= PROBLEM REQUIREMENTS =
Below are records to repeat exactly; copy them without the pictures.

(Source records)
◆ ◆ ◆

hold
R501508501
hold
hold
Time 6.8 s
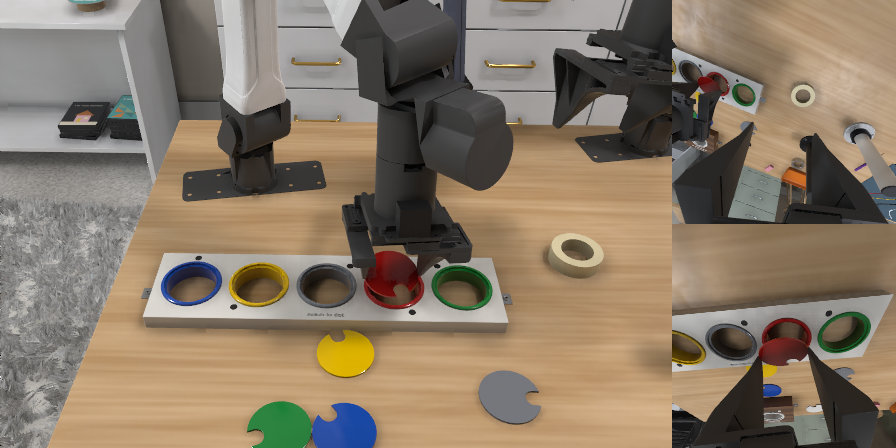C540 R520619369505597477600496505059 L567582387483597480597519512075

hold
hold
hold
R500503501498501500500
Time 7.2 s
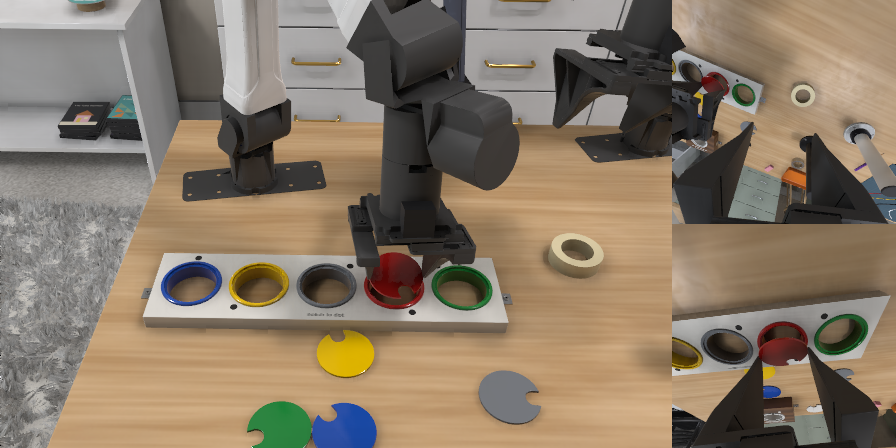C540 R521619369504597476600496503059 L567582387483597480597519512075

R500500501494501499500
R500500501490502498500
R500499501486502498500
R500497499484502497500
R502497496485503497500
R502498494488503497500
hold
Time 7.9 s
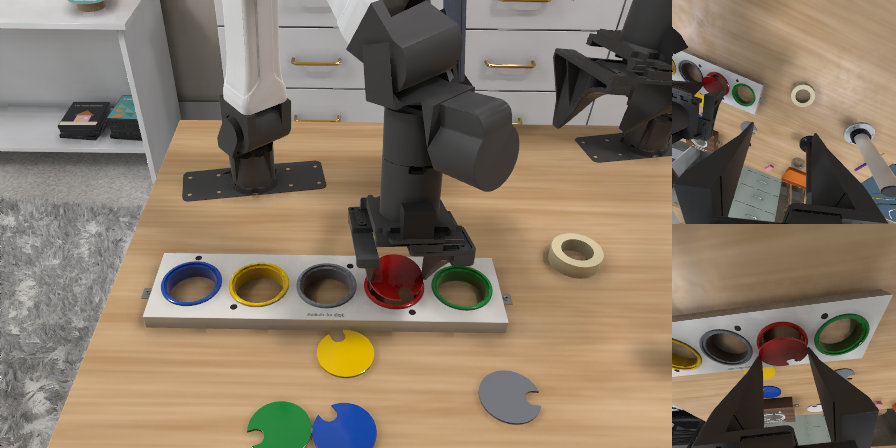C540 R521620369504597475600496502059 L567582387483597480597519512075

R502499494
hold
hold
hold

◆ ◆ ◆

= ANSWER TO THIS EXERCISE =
hold
R501508501
hold
hold
Time 6.8 s
C540 R520619369505597477600496505059 L567582387483597480597519512075

hold
hold
hold
R500503501498501500500
Time 7.2 s
C540 R521619369504597476600496503059 L567582387483597480597519512075

R500500501494501499500
R500500501490502498500
R500499501486502498500
R500497499484502497500
R502497496485503497500
R502498494488503497500
hold
Time 7.9 s
C540 R521620369504597475600496502059 L567582387483597480597519512075

R502499494
hold
hold
hold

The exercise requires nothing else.